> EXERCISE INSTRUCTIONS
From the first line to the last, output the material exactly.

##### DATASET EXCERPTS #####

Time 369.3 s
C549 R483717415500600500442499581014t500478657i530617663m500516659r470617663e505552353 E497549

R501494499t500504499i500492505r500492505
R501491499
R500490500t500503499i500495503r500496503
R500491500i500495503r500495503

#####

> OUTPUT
Time 369.3 s
C549 R483717415500600500442499581014t500478657i530617663m500516659r470617663e505552353 E497549

R501494499t500504499i500492505r500492505
R501491499
R500490500t500503499i500495503r500496503
R500491500i500495503r500495503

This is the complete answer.